I admit I'm using this too a lot in the HISE codebase and it's not per se "bad coding style" (as it still speeds up the debug builds), but you don't leave performance on the table by not doing so - in fact the index::wrap function just uses the modulo operator and since you can give it a compile time upper limit it will benefit from this optimization for power-of two buffer sizes too.

So the code example calls the default modulo operator, but one time with a unknown variable and once with a guaranteed power of two. The first function call results in:

idiv    r8d

which is bad (idiv is division so slow). The second one results in:

dec     ecx
or      ecx, -32                            ; ffffffffffffffe0H
inc     ecx

which is more or less the bit fiddling formula above (I wouldn't try to understand what it does exactly, but a simple look at the instruction names hint at some very lightweight instructions).

griffinboy

@Christoph-Hart

Thanks for all this, it's super interesting.
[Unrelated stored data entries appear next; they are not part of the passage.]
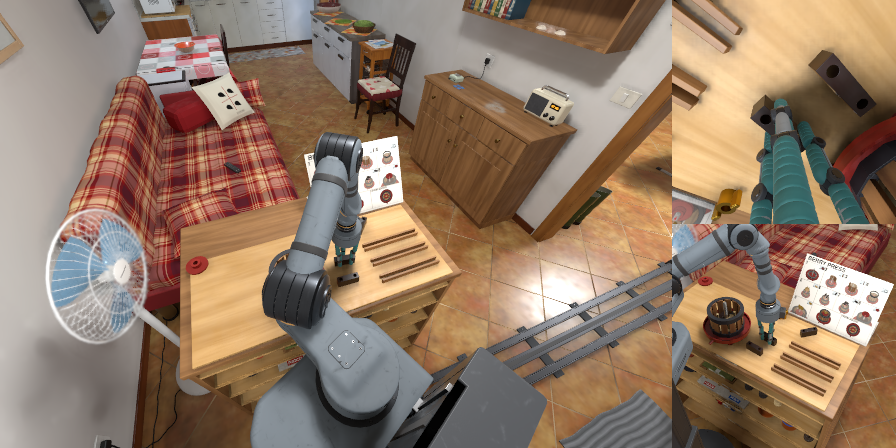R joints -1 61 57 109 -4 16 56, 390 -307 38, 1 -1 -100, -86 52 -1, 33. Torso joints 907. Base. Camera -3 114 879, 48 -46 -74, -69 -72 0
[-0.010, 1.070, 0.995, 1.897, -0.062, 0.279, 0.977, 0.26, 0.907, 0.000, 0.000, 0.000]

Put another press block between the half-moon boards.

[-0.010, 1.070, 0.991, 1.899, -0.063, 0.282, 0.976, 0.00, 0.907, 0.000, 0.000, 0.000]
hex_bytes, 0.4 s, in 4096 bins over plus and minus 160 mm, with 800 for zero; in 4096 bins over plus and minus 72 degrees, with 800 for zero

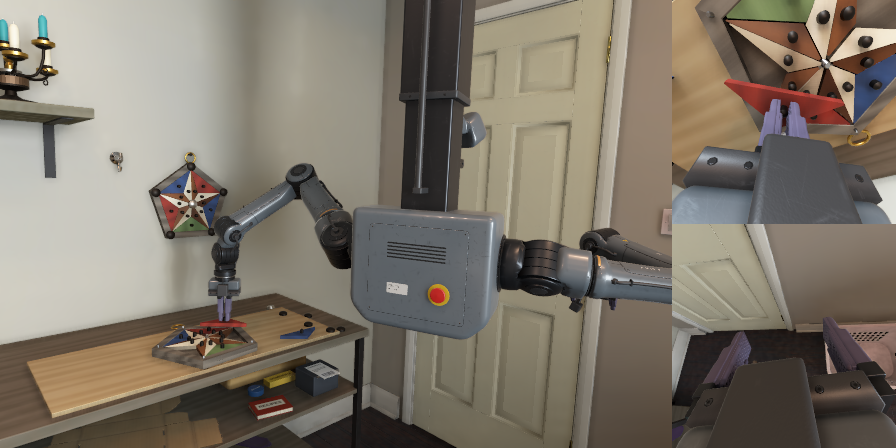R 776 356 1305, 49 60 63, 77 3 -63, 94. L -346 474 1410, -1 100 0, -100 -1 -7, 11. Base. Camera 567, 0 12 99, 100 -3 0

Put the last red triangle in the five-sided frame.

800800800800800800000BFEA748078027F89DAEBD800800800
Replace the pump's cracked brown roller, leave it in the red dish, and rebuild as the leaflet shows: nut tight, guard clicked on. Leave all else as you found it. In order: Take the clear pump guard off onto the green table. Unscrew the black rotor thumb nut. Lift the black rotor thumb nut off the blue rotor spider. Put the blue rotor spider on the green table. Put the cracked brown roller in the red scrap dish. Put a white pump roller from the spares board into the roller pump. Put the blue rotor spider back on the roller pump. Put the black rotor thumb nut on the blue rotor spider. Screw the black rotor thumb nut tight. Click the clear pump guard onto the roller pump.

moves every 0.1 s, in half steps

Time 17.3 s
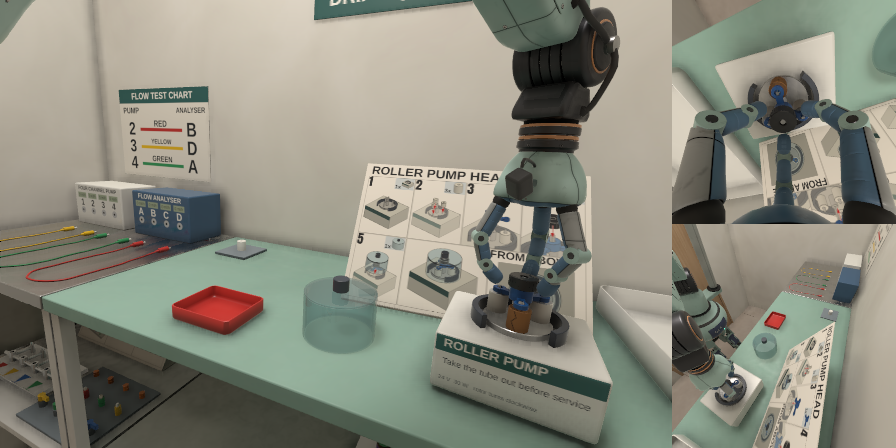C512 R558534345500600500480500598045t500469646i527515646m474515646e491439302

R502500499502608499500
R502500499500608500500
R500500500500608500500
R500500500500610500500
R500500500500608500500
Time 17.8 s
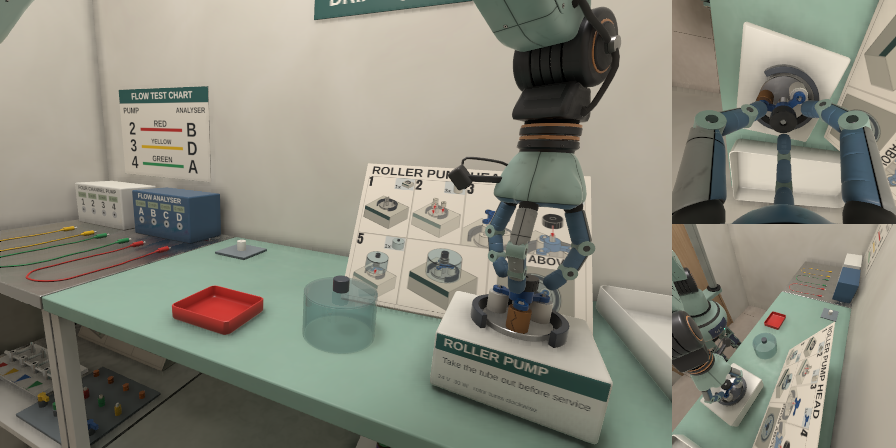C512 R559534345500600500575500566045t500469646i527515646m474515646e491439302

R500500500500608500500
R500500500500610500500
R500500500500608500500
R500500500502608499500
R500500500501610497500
I'm afraid I've turned this thread into an optimisation discussion, my fault whoops

ustk

@griffinboy all the responsibility is mine, not even contributing... But hell I'm glad I've done this lol learning a lot

Orvillain

Nice additions!

So the reason I started learning about bitwise operations is because eventually I'll want to run the same code (or at least port it over) to the DaisySeed platform, so performance is reasonably important. But I've not even really worried about trying to squeeze stuff into fixed point math.

I'm definitely curious though!

@griffinboy no worries at all!

Orvillain

@ustk As I understand it, SNEX is a subset of JUCE and c++ and doesn't have the full capabilities. I have used it for some simple waveshaping and I did also write a sample playback node in it, but I hit some snags that at the time I wasn't able to work around. But probably just a knowledge hole that hopefully by now I've filled!!
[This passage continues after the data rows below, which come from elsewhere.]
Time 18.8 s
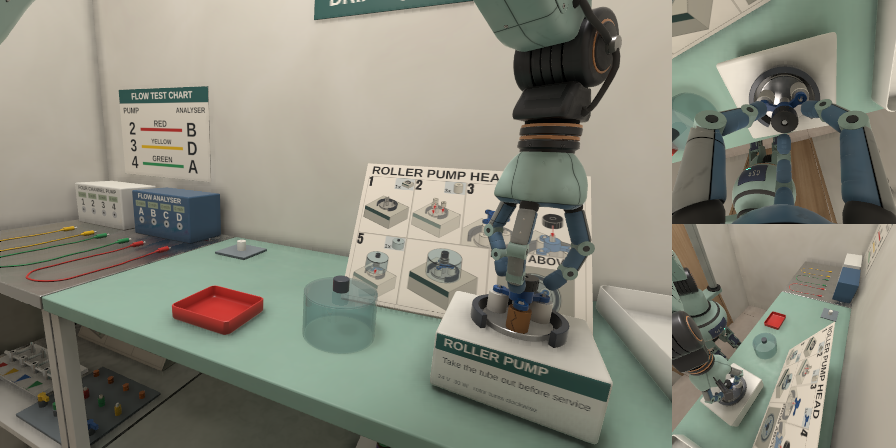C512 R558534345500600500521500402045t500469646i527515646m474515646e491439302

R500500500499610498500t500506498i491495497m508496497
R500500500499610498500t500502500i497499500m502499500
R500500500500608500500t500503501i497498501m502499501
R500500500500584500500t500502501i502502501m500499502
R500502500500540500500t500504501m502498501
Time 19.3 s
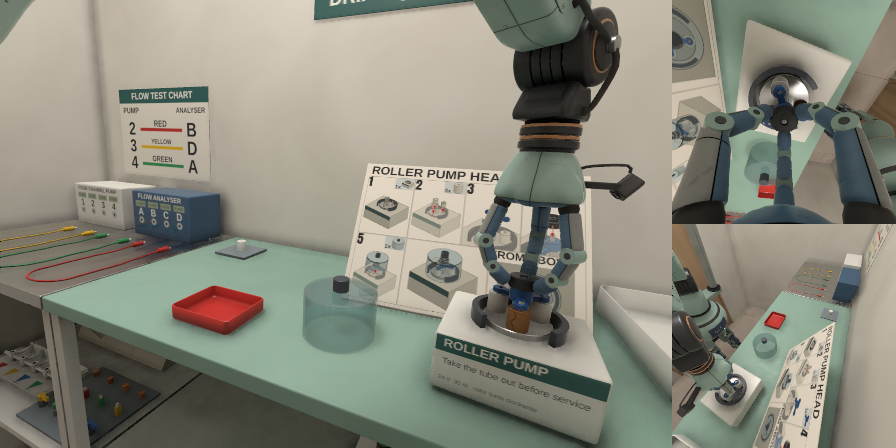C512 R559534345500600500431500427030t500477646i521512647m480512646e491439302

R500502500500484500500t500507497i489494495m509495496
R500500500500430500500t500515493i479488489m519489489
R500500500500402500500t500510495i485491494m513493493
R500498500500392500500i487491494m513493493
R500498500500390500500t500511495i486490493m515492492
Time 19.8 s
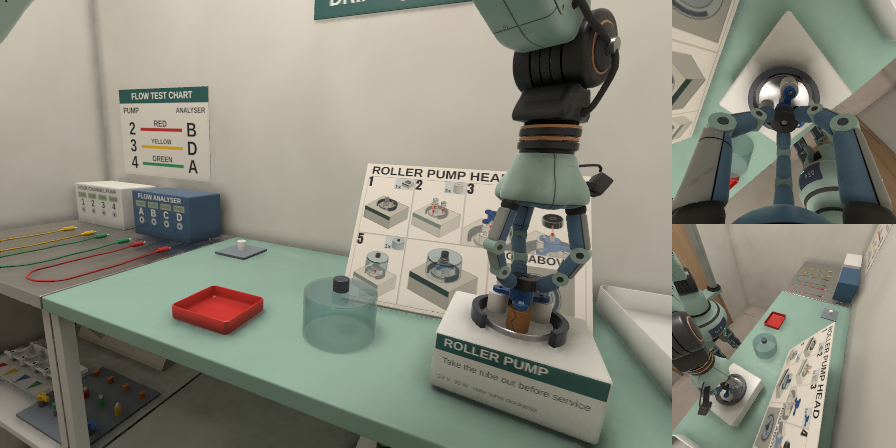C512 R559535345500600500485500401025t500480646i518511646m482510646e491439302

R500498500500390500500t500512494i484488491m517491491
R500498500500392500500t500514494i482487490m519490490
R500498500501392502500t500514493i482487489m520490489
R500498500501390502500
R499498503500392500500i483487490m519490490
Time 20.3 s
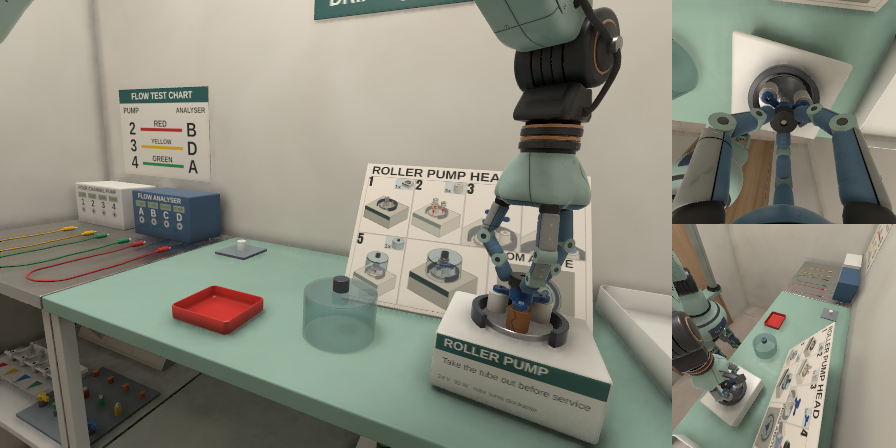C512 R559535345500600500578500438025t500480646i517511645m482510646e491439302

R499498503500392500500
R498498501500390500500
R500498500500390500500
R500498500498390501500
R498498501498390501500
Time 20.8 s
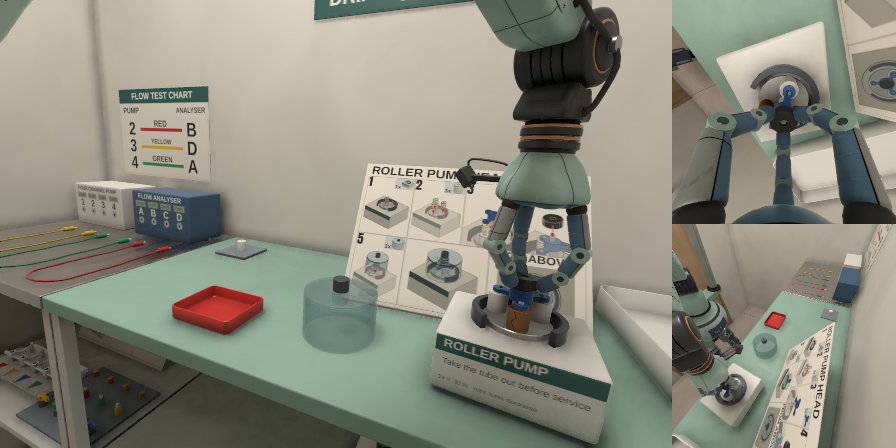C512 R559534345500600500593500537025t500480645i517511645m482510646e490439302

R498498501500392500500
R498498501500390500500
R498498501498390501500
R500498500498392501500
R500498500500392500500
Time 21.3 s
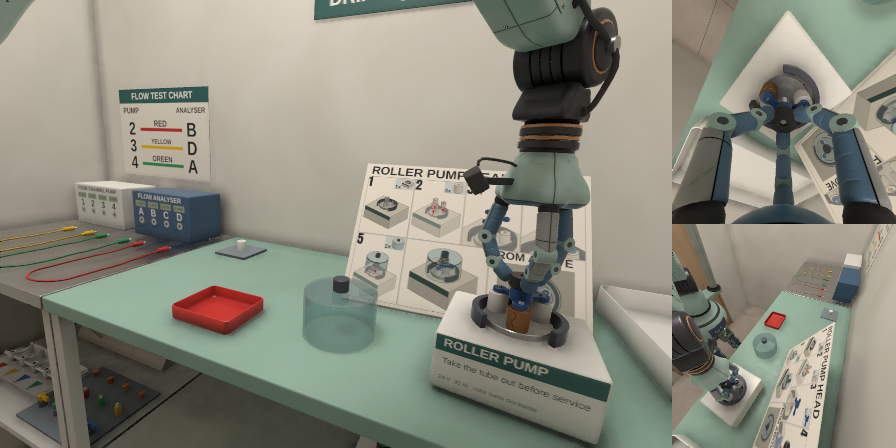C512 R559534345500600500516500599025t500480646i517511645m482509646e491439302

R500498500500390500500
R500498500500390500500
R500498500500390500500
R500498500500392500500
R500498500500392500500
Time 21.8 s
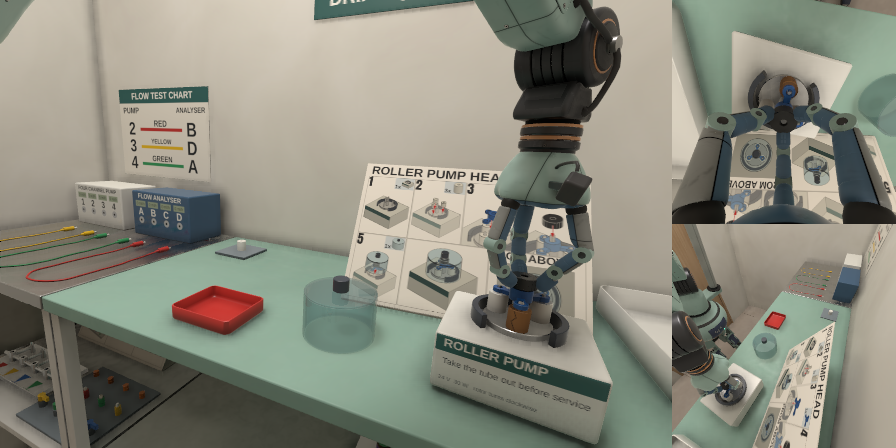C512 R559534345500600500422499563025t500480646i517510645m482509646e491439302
The last thing I wrote in it was a sample+hold effect.

Orvillain

@Christoph-Hart said in Ring Buffer design:

TLDR: Start with the implementation that is the easiest to understand / write / debug, then profile or put isolated pieces into Godbolt to see what can be improved.

This was my thought too - it isn't any good writing code if I come back to it a week later and can barely understand it. So I try to approach things in the easiest to understand way first, even if it is a bit knuckleheaded. You can always optimize the hell out of a for loop or array access, later on down the line.

Orvillain

@griffinboy said in Ring Buffer design:

I don't use cubic interpolators on my delay lines, I use FIR filters (using SIMD) using impulses which are equivalent to windowed sync interpolation.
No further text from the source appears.